Domain-Specific Languages for Model-Driven Security Engineering

Austrian Research Promotion Agency

Security issues in software systems have become a major problem in every day's life, such as software end users, companies, and governments - just to name a few. Current software engineering processes do not emphasize the modeling and design of security properties of software artifacts. Security features are often integrated in an ad-hoc manner and are not planned systematically. Furthermore, security software tests may be skipped due to tight software delivering cycles. Research has repeatedly shown that eliminating errors early in the software development process is far cheaper than fixing security holes at a later stage or in productive systems. However, less effort is put in creating processes which take security concerns from the beginning of software developments into account.

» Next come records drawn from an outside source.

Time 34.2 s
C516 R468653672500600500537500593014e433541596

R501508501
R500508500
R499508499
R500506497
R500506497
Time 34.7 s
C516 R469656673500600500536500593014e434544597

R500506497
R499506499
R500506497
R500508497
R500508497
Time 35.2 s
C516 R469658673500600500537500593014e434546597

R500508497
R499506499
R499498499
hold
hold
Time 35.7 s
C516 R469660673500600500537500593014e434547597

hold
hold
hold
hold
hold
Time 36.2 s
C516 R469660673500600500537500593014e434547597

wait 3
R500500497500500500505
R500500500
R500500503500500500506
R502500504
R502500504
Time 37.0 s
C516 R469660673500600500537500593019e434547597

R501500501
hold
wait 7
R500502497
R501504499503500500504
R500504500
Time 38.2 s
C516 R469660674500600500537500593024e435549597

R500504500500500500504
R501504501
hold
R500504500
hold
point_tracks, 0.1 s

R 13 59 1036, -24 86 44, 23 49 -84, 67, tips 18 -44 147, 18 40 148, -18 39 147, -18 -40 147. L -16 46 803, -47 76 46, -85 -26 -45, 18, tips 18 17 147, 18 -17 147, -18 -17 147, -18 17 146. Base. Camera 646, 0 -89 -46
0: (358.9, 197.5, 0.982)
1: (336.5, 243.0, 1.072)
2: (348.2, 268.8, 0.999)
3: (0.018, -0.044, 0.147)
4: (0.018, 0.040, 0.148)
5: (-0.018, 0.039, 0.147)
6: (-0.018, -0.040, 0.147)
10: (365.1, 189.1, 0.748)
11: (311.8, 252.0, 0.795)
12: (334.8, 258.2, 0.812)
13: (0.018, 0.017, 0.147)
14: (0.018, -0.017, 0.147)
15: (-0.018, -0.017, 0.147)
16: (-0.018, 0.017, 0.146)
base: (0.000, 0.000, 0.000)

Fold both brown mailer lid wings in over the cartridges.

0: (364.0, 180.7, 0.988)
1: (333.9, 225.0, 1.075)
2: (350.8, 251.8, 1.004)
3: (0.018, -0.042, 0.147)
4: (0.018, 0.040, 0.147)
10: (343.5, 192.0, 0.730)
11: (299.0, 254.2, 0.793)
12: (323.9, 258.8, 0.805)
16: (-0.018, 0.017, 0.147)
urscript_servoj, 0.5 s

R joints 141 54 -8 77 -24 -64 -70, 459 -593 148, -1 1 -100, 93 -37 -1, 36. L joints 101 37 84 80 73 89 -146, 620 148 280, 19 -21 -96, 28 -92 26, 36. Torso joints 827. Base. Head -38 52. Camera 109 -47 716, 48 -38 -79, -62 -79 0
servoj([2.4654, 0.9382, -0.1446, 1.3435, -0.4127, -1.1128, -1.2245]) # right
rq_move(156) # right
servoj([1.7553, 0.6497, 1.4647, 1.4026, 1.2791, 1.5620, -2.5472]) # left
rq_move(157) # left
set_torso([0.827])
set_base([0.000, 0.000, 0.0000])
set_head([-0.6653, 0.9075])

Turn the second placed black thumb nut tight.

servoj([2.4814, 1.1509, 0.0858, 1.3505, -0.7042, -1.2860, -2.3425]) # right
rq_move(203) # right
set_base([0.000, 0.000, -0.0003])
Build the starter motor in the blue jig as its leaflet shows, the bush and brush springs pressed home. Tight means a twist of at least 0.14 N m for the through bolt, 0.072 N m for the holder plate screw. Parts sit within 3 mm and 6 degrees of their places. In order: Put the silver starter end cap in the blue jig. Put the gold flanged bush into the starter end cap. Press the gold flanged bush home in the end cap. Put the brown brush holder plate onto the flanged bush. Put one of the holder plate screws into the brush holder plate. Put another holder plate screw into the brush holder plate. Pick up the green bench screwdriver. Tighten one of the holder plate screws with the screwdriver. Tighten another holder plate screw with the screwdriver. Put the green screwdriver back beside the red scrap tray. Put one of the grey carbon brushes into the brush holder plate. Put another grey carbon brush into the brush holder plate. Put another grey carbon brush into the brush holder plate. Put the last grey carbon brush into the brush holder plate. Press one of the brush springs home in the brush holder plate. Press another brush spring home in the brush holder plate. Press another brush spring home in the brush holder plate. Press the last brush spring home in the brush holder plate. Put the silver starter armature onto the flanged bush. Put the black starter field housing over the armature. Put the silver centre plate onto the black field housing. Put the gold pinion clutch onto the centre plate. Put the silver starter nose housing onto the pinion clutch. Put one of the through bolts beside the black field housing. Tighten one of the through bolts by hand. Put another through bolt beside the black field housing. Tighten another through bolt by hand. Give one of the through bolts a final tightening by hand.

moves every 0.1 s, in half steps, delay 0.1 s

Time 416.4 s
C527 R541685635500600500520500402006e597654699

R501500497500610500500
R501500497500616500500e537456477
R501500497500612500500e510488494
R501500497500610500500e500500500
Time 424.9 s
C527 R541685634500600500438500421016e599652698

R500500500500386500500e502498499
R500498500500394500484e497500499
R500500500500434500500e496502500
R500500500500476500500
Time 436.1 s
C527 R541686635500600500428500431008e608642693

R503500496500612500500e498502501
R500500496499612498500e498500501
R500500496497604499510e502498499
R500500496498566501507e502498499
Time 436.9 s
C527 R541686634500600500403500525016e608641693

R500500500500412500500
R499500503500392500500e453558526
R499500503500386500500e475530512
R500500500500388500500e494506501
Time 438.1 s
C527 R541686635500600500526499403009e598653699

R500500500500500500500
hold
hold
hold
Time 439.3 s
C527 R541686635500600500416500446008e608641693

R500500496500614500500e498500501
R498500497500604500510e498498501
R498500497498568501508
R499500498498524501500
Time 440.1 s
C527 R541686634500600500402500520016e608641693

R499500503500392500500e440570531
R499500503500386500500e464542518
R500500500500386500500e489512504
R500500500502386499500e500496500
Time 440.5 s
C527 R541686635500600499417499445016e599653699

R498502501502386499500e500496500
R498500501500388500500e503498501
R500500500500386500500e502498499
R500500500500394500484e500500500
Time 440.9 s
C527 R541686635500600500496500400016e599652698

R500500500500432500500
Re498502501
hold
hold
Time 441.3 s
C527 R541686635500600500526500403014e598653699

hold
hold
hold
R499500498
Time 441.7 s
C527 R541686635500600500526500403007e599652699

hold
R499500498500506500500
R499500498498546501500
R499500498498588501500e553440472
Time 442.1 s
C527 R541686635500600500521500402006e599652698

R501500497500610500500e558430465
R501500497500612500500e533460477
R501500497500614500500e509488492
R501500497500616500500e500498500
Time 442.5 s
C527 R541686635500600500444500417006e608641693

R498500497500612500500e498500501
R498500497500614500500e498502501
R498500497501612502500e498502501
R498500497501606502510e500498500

In the ModSec project we build on the concept of Domain-Specific Languages (DSLs) for specifying security requirements in business processes on the modeling-level and automatically transform these models to the system-level. Thereby, emphasizing the integration and test of different security- and process-related DSLs to ensure compliance of model- and system-level implementations.

The proposed approach should allow for a software development cycle considering security aspects in software engineering processes right from the beginning. Thus, research done in the ModSec project will help to minimize the risk of security issues emerging from the development of process-aware information systems. The outcome will be new methods, concepts, and software artifacts in the area of DSL-based Model-Driven Security Engineering (MDSE).